Он схоронил пса, и отчаяние не скрутило его, вопреки ожиданиям. Он хоронил лишь свои надежды, которые, ясно, были шиты белыми нитками. Он хоронил свои неискренние восторги и несбыточные мечты. И так он принял законы заточения, ставшие законом его жизни, и перестал искать спасения в безрассудных вылазках и биться головою в стены, оставляя на них кровавые следы. И так он смирился.

И, отрекшись от своих иллюзий, вернулся к работе.

Это случилось год назад, через несколько дней после того, как он во второй и последний раз навсегда простился с Вирджинией.

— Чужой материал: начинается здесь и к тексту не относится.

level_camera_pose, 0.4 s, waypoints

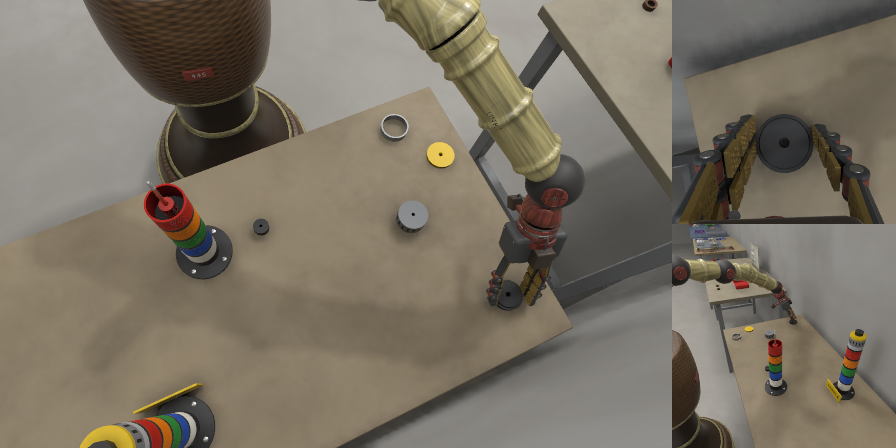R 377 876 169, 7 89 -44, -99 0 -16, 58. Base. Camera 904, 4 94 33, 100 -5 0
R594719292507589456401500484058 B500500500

Он был опустошен. Мрачно переживая свою потерю, он, безвольно сутулясь, бесцельно бродил по улицам.

Близились сумерки. Он шел, едва волоча ноги, и в его походке без труда читалось отчаяние. Лицо его не выражало ничего, хотя душа молила о помощи и звала… Кого? В глазах его зияла пустота.

Он бродил по улицам уже не первый день с тех пор, как понял, что не может возвращаться в свой опустевший, осиротелый дом, и ему было все равно куда идти, лишь бы не видеть этих пустых комнат и этих вещей — таких обычных и таких знакомых. Еще недавно они вместе трогали и изучали их… Он не мог видеть кроватку Кэтти и ее одежду, все еще висевшую в стенном шкафу.

Он не мог смотреть на постель, в которой они спали с Вирджинией, на ее платья, духи и столик. Он был не в состоянии даже просто приблизиться к своему дому.

Он бродил и бродил, не зная, куда идет, как вдруг оказался внутри какой-то толпы, огромной, спешащей. Какие-то люди обступили его. Один из них схватил его за руку и дохнул чесночным духом прямо в лицо.